Tensions have been growing in the Middle East, as global geopolitics play out across the region. But, unlike other parts of the world, dealmakers in the Middle East still began 2023 with a sense of optimism. With encouraging economic growth forecasts for the region and the impetus of political leadership intent on diversifying away from dependence on fossil fuels, there was good reason to look forward to a strong year of M&A activity. The outturn for the year, however, has proved disappointing. M&A in the region has been unable to escape the impacts of global economic headwinds, as well as geopolitical tension and volatility in the oil price during the second half of the year.

Over the first three quarters of the year, there were 367 M&A transactions worth $28.8bn involving Middle Eastern targets, according to data from White & Case. This is down on the total for 2022 of 752 deals worth $71.5bn – way down on the peak year of 2021, which saw more than $131bn worth of M&A.

Transguard is spreading its wings in the UAE vans on airport tarmac middle east Emirates plane
Business services group Transguard has an active M&A strategy in the area

While the Middle East presents promising opportunities for M&A activity, it is important to acknowledge the connection to the global landscape, says Zubin Chiba, corporate finance leader at PwC Middle East. “There has been a focus on valuations, cash generation and other key return metrics within the deals landscape.”
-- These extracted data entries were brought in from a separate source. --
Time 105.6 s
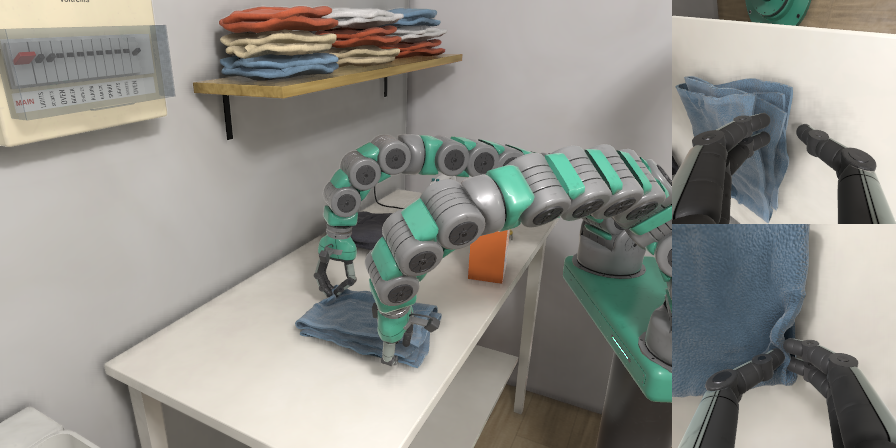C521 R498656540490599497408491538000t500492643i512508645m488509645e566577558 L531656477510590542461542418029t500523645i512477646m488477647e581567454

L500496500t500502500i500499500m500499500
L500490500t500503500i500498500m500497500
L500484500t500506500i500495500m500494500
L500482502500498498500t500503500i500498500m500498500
Salmaan Khawaja, who heads up the financial advisory services team at Grant Thornton in the United Arab Emirates (UAE), is upbeat about the prospects for the region. “We anticipate a positive outlook over the long term from the level of aspiration in the region,” he says. “For example, look at the Vision 2030 strategy of the Saudi Arabian government to diversify the economy and expand new industries, as well as the Abu Dhabi Economic Vision and Dubai’s D33 economic agenda.”
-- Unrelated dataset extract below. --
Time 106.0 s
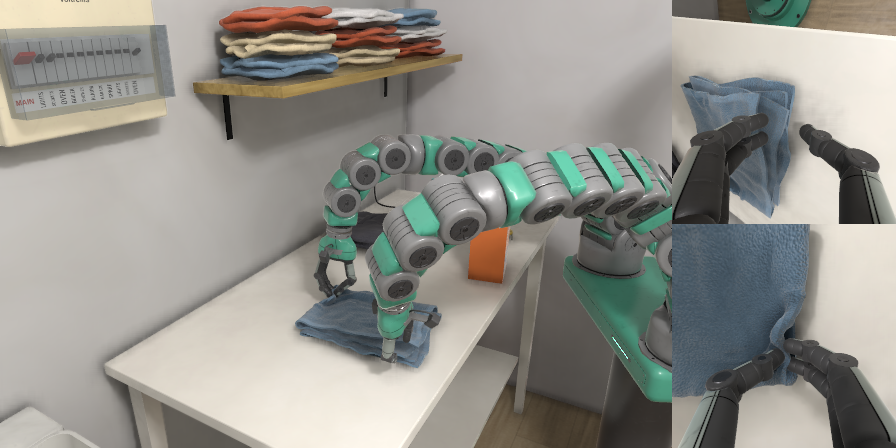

Certainly, Middle Eastern countries such as Saudi Arabia and the UAE are making their intent clear. The UAE’s hosting of the COP28 climate change conference in December may have raised eyebrows, but it underlined the fact that Middle Eastern leaders recognise the imperative to reorient their economies away from oil. M&A is likely to play a huge part in that shift.

Modernising through M&A

Indeed, while deals in the region are taking place in a broad spread of sectors, they are very often linked to the drive to diversify and modernise the region, says Rajiv Maloo, a partner at KPMG in the Lower Gulf: “We’re seeing many deals that have a technology element to them in one way or another. Similarly, the transition to cleaner sources of energy is a theme across the region, with governments making a conscious decision to be at the centre of that debate.”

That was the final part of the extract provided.